I am trying to extract the hashtags in a tweet. All of the tweets are in one column in a csv file. Although, there are resources on parsing strings and putting the extracted hashtags into a list, I haven't come across a solution on how to parse tweets already stored in list or dictionary. Here is my code:
with open('hash.csv', 'rb') as f:
reader = csv.reader(f, delimiter=',')
for line in reader:
tweet = line[1:2] #This is the column that contains the tweets
for x in tweet:
match = re.findall(r"#(\w+)", x)
if match: print x
I predictably get 'TypeError: expected string or buffer', because it's true, 'tweet' in this case is not a string- it is a list.

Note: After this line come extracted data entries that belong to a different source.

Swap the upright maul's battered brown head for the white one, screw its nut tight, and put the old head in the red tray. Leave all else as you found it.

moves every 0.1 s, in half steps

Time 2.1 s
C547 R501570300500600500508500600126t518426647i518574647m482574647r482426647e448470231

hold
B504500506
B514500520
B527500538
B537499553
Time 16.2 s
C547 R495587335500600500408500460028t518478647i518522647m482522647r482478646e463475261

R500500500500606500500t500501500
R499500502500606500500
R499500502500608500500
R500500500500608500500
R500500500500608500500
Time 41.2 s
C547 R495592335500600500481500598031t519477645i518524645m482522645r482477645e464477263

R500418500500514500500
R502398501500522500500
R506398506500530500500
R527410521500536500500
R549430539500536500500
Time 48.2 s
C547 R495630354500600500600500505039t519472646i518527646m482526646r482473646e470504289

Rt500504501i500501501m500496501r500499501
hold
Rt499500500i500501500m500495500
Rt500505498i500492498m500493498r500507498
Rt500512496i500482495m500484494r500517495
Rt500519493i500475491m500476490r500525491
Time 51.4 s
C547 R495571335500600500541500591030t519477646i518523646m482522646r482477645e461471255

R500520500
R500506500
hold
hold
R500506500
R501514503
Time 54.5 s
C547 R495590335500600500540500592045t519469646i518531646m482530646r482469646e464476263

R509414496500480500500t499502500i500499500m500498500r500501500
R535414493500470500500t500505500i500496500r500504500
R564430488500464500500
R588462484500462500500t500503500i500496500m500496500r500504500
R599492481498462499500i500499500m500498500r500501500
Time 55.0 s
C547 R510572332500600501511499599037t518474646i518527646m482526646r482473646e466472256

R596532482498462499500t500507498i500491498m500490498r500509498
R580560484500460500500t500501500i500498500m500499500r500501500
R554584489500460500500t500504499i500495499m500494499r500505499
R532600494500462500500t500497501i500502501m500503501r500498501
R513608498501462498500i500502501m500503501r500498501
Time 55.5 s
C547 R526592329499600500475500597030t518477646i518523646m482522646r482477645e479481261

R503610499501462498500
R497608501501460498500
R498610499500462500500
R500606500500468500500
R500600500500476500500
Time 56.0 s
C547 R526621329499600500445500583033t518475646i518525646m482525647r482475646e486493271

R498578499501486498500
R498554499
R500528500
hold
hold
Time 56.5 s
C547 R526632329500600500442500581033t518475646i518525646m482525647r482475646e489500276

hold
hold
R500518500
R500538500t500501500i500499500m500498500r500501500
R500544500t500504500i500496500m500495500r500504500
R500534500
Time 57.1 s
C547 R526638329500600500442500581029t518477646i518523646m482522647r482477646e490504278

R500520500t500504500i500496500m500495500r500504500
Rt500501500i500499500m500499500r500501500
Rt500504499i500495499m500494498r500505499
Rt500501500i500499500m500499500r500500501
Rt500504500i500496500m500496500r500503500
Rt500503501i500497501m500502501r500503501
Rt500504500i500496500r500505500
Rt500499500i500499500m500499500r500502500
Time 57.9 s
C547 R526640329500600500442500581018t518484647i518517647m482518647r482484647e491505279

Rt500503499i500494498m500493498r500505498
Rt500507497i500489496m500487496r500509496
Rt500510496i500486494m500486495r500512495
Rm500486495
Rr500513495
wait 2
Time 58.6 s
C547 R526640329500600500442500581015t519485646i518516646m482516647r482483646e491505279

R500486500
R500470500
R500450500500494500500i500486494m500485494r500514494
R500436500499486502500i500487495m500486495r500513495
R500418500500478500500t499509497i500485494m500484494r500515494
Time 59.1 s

Here is where my research has taken me thus far:
Parsing a tweet to extract hashtags into an array in Python
http://www.tutorialspoint.com/python/python_reg_expressions.htm
So I'm iterating through the match list and I'm still getting the whole tweet and not the hashtagged item. I was able to strip the hashtag away but I want to strip everything but the hashtag.
with open('hash.csv', 'rb') as f:
reader = csv.reader(f, delimiter=',')
for line in reader:
tweet = line[1:2]
print tweet
for x in tweet:
match = re.split(r"#(\w+)", x)
hashtags = [i for i in tweet if match]